Cuban would listen if the Wilpons called

Dallas Mavericks owner Mark Cuban looks on during

Dallas Mavericks owner Mark Cuban looks on during the first quarter of an NBA basketball game against the New Jersey Nets. (Jan. 22, 2011) (Credit: AP)

Billionaire Mark Cuban said Wednesday that he might have some interest in buying the Mets, but he won't be the one to make the first move.

"For any baseball team, I'm not going to be the one to chase after it," the Dallas Mavericks' owner said before his team's game against the Knicks at Madison Square Garden. "If someone sees me as a potential owner, I will take their call and discuss the deal."

Cuban tried unsuccessfully to buy both the Texas Rangers and the Chicago Cubs, and he said that the process left a bad taste in his mouth.

"I'm not going to get in a bidding situation ever again," he said. "I'm not going to be in a situation where I make the proposal. I feel like I'd be a good team owner in baseball, but I'm not going to go through the same process I did with the Rangers and the Cubs."
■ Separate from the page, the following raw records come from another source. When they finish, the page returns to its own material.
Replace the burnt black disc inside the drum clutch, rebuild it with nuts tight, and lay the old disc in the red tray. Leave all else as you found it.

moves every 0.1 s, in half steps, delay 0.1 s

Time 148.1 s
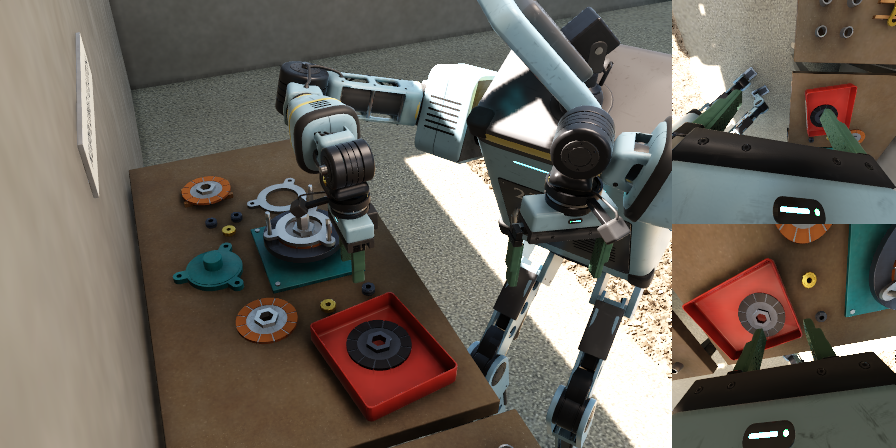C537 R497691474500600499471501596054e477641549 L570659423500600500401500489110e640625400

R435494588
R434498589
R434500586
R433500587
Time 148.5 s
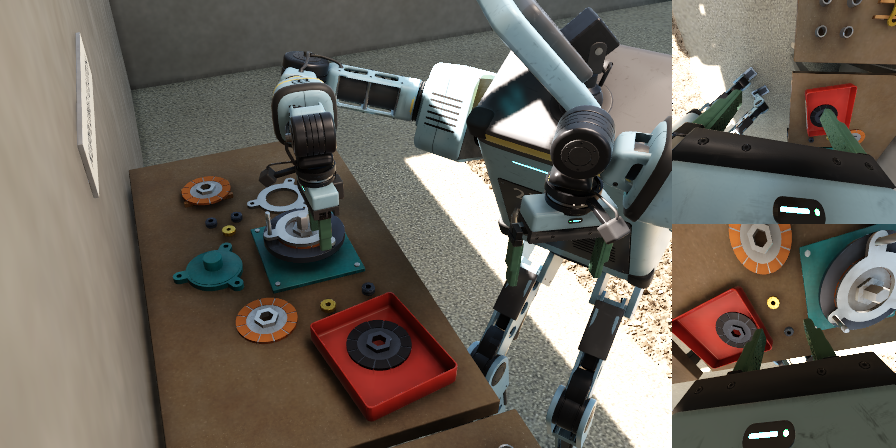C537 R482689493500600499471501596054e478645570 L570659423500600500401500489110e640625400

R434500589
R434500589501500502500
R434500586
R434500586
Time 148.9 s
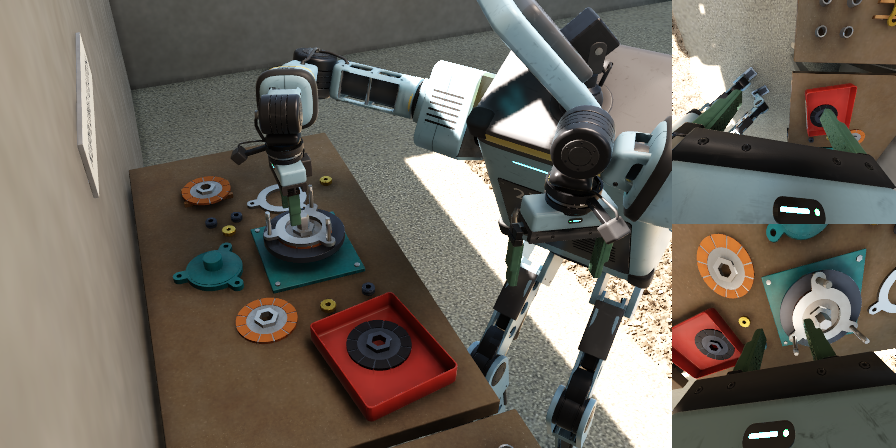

In July of 2008, Cuban submitted a bid of $1.3 billion to buy the Cubs. Though he was invited to participate in a second round of bidding, he was not picked to participate in the final bidding process in January of 2009. Then, in August of 2010, an investment group led by Hall of Fame pitcher Nolan Ryan beat out a $600-million offer from Cuban in a contentious auction.

Cuban said that his interest in the team would depend on how big of a stake he could purchase.

"From my perspective, it would be very unlikely that I would choose to participate if they came to me with a minority stake unless there was a right to buy in the event of that opportunity."

Cuban said he doesn't know much about the particulars of the Mets' economic situation, but the team holds some appeal. The Wilpons announced last Friday that they are willing to sell 20 to 25 percent of the team to offset "uncertainty" created by the lawsuit brought forth by Irving Picard, the special trustee in the Bernard Madoff case.

There has been some conjecture that MLB owners might not be all that keen to welcome the outspoken Cuban into their club. Cuban said he did not think owning a baseball team was that different from owning a basketball team, adding that it was all entertainment.

"I'm not going to chase it," he said.

In basketball news, Cuban sees the resurgence of the Knicks as something that is "good for the NBA."

"When I walk down the street, people don't scream at me 'buy the Knicks' anymore," he said. " . . . There are a lot of advertisers and sponsors in New York. If their first impression through their kids or whatever of the NBA is the Knicks stink, that doesn't help us. But if they say they're great, well that helps us and it's easier to sell the product."

Cuban owns an apartment in New York, and he clearly likes seeing the buzz of a winning team. He admitted that being a part of that buzz in New York makes the Mets appealing.

Said Cuban: "It's a great franchise in a great city. It's a great opportunity, but I'm not going to call their investment banker."